Lulus Verifikasi Dewan Pers No.126/DP-Terverifikasi/K/X/2017

Berwisata ke Kawah Ijen di Tengah Pandemi
Oleh : Saibansah
Kamis | 18-11-2021 | 14:04 WIB
A-SAIBANSAH-KAWAH-IJEN.jpg Honda-Batam
Wartawan BATAMTODAY.COM, Saibansah Dardani di pintu masuk kawasan wisata Kawah Ijen Banyuwangi. (Foto: Ist)

APA yang terbayang saat akan berwisata ke Kawah Ijen? Blue fire! Betul. Tapi, di tengah pandemi ini, sepertinya Anda harus menyimpan impian memandang 'si api biru' yang fenomenal itu. Mengapa? Berikut catatan perjalanan wartawan BATAMTODAY.COM, Saibansah Dardani dari Kawah Ijen Banyuwangi.

Berbekal informasi dari rekan-rekan di Banyuwangi, bahwa untuk bisa menikmati indahnya Kawah Ijen, apalagi merekam api birunya, maka paling lambat pukul 12.00 WIB harus sudah memulai pendakian. Maka, Sabtu, 16 Oktober 2021 pukul 23.00 WIB saya meluncur dari New Surya Hotel Banyuwangi, tempat saya menginap, menggunakan minibus Elf.

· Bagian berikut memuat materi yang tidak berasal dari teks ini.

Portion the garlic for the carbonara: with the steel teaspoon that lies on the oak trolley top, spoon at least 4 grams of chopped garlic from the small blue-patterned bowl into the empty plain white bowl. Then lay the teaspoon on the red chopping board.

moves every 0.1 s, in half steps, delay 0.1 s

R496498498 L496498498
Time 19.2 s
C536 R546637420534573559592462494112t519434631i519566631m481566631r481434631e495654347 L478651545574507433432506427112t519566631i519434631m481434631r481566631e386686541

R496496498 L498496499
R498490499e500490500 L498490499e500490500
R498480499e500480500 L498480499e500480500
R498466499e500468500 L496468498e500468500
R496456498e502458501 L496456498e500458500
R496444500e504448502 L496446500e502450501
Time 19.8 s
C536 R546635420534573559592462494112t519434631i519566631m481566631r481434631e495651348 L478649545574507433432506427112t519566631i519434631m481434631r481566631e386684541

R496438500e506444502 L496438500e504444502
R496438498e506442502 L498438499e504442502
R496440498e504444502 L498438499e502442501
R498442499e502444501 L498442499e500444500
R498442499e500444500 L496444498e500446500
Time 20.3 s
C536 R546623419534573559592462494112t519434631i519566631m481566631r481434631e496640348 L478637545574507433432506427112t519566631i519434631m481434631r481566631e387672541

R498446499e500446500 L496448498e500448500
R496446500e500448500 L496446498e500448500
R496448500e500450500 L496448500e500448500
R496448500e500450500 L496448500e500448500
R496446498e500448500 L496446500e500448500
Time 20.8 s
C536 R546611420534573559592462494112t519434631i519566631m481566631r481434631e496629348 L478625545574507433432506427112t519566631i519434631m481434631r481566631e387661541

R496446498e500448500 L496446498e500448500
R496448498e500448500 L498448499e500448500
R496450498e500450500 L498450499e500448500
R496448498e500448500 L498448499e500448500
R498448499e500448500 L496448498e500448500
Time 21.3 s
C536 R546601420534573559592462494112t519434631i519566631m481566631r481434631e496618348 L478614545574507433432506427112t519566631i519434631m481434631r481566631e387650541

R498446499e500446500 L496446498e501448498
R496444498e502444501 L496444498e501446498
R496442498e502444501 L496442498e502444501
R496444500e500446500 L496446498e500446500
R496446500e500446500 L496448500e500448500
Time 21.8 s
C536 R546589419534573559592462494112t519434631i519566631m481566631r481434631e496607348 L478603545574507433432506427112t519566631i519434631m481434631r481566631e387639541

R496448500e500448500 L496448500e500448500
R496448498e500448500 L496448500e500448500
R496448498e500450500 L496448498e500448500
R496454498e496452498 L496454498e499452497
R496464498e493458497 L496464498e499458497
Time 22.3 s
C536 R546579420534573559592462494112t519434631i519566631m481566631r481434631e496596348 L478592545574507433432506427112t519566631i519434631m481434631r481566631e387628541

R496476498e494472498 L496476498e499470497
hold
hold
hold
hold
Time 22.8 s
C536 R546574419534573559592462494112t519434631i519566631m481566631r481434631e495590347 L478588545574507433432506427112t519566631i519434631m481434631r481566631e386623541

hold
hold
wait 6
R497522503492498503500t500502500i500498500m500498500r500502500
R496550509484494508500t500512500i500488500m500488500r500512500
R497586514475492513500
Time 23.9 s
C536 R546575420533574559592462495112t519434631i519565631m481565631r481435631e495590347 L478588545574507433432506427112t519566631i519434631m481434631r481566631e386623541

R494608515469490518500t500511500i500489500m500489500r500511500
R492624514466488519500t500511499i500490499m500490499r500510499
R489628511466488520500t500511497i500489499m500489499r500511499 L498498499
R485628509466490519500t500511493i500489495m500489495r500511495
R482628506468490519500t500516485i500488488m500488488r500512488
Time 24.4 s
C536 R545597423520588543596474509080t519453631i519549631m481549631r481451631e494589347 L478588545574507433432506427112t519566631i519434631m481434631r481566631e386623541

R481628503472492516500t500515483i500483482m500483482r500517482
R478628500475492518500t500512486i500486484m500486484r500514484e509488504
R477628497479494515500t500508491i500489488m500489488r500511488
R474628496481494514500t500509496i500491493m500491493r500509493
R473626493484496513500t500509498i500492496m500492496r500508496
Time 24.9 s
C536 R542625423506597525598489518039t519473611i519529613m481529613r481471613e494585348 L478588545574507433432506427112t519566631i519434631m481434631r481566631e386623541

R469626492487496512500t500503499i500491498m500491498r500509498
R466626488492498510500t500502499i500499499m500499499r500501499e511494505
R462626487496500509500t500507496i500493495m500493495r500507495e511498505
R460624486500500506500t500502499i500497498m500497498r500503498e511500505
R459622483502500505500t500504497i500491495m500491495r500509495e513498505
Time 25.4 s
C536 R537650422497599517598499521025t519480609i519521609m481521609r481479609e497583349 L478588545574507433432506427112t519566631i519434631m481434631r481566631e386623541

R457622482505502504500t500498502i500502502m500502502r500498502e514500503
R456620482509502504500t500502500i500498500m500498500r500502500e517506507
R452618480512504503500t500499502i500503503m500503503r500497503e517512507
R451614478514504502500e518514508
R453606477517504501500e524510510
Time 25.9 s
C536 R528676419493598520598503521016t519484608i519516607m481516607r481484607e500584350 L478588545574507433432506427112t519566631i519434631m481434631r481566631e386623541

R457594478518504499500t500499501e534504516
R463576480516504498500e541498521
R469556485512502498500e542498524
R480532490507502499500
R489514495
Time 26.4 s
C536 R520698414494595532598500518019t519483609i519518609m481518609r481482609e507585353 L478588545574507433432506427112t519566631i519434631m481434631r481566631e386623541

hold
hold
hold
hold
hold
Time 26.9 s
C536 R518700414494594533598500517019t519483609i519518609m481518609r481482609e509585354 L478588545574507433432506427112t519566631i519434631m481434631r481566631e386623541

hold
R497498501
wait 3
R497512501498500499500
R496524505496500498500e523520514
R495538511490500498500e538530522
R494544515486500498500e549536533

Perjalanan meliuk liuk di tengah malam itu pun mengantarkan saya sampai pada satu ruas jalan yang kiri-kanannya ditumbuhi pohon jati. Jalannya menanjak. Ya, namanya juga menuju puncak Gunung Ijen, gunung berapi berketinggian 2.386 meter dari permukaan laut, yang terletak di perbatasan antara Kabupaten Banyuwangi dan Kabupaten Bondowoso, Jawa Timur.

Lalu, saya sampai pada satu ruas jalan memebelah bukit nan sempit. Kiri-kanannya batu, hanya bisa dilewati satu mobil. Sudah pasti akan 'stuck' jika berpapasan dengan mobil lain. Untunglah, malam itu mobil yang saya naiki tidak berpapasan dengan mobil lain. Lancar jaya. Alhamdulillah.

Driver yang mengantarkan saya, ternyata sudah menguasai medan menuju Gunung Ijen. Ia menghentikan mobil di rest area, seberang pintu masuk kawasan Kawah Ijen. Pas memasuki awal hari Minggu, 17 Oktober 2021.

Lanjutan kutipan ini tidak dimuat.